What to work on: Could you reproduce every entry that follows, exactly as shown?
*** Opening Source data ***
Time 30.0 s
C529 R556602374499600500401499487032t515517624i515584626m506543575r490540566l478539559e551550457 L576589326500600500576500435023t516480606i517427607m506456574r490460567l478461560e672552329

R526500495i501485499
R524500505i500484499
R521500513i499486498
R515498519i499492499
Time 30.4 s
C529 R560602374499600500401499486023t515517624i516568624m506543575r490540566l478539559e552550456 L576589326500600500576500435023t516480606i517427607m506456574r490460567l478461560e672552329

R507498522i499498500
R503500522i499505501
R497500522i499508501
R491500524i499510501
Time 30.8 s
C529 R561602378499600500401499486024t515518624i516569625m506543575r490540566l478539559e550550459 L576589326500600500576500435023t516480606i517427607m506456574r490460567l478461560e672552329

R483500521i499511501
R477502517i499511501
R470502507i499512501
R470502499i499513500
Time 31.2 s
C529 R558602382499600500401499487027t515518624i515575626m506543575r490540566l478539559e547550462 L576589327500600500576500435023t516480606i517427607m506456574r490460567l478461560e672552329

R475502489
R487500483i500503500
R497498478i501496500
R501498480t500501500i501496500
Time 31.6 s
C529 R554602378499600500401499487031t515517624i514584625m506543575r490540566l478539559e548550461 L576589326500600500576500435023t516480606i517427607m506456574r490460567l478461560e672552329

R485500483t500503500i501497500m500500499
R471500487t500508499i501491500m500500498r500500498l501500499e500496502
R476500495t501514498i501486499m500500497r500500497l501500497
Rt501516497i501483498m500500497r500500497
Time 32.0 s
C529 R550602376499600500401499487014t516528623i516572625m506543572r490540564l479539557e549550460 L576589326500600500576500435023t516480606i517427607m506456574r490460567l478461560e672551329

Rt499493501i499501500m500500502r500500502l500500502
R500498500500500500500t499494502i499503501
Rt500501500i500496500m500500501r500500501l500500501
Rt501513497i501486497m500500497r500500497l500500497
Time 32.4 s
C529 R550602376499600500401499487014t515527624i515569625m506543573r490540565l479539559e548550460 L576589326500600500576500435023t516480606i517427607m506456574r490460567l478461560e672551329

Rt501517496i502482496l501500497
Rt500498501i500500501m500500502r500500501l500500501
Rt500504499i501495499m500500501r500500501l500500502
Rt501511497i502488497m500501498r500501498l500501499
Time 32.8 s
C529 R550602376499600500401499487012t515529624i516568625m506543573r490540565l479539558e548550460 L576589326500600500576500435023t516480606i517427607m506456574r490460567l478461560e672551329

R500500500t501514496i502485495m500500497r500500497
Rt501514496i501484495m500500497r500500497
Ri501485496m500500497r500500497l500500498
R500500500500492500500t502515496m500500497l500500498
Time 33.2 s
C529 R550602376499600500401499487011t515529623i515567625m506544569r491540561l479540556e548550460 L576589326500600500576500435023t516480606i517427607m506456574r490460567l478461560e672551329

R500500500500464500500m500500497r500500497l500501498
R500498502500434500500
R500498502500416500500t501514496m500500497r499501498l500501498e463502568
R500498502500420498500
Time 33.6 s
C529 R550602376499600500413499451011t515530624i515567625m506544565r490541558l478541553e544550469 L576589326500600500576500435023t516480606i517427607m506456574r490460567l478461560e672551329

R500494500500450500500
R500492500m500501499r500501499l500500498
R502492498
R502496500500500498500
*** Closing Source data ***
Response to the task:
Time 30.0 s
C529 R556602374499600500401499487032t515517624i515584626m506543575r490540566l478539559e551550457 L576589326500600500576500435023t516480606i517427607m506456574r490460567l478461560e672552329

R526500495i501485499
R524500505i500484499
R521500513i499486498
R515498519i499492499
Time 30.4 s
C529 R560602374499600500401499486023t515517624i516568624m506543575r490540566l478539559e552550456 L576589326500600500576500435023t516480606i517427607m506456574r490460567l478461560e672552329

R507498522i499498500
R503500522i499505501
R497500522i499508501
R491500524i499510501
Time 30.8 s
C529 R561602378499600500401499486024t515518624i516569625m506543575r490540566l478539559e550550459 L576589326500600500576500435023t516480606i517427607m506456574r490460567l478461560e672552329

R483500521i499511501
R477502517i499511501
R470502507i499512501
R470502499i499513500
Time 31.2 s
C529 R558602382499600500401499487027t515518624i515575626m506543575r490540566l478539559e547550462 L576589327500600500576500435023t516480606i517427607m506456574r490460567l478461560e672552329

R475502489
R487500483i500503500
R497498478i501496500
R501498480t500501500i501496500
Time 31.6 s
C529 R554602378499600500401499487031t515517624i514584625m506543575r490540566l478539559e548550461 L576589326500600500576500435023t516480606i517427607m506456574r490460567l478461560e672552329

R485500483t500503500i501497500m500500499
R471500487t500508499i501491500m500500498r500500498l501500499e500496502
R476500495t501514498i501486499m500500497r500500497l501500497
Rt501516497i501483498m500500497r500500497
Time 32.0 s
C529 R550602376499600500401499487014t516528623i516572625m506543572r490540564l479539557e549550460 L576589326500600500576500435023t516480606i517427607m506456574r490460567l478461560e672551329

Rt499493501i499501500m500500502r500500502l500500502
R500498500500500500500t499494502i499503501
Rt500501500i500496500m500500501r500500501l500500501
Rt501513497i501486497m500500497r500500497l500500497
Time 32.4 s
C529 R550602376499600500401499487014t515527624i515569625m506543573r490540565l479539559e548550460 L576589326500600500576500435023t516480606i517427607m506456574r490460567l478461560e672551329

Rt501517496i502482496l501500497
Rt500498501i500500501m500500502r500500501l500500501
Rt500504499i501495499m500500501r500500501l500500502
Rt501511497i502488497m500501498r500501498l500501499
Time 32.8 s
C529 R550602376499600500401499487012t515529624i516568625m506543573r490540565l479539558e548550460 L576589326500600500576500435023t516480606i517427607m506456574r490460567l478461560e672551329

R500500500t501514496i502485495m500500497r500500497
Rt501514496i501484495m500500497r500500497
Ri501485496m500500497r500500497l500500498
R500500500500492500500t502515496m500500497l500500498
Time 33.2 s
C529 R550602376499600500401499487011t515529623i515567625m506544569r491540561l479540556e548550460 L576589326500600500576500435023t516480606i517427607m506456574r490460567l478461560e672551329

R500500500500464500500m500500497r500500497l500501498
R500498502500434500500
R500498502500416500500t501514496m500500497r499501498l500501498e463502568
R500498502500420498500
Time 33.6 s
C529 R550602376499600500413499451011t515530624i515567625m506544565r490541558l478541553e544550469 L576589326500600500576500435023t516480606i517427607m506456574r490460567l478461560e672551329

R500494500500450500500
R500492500m500501499r500501499l500500498
R502492498
R502496500500500498500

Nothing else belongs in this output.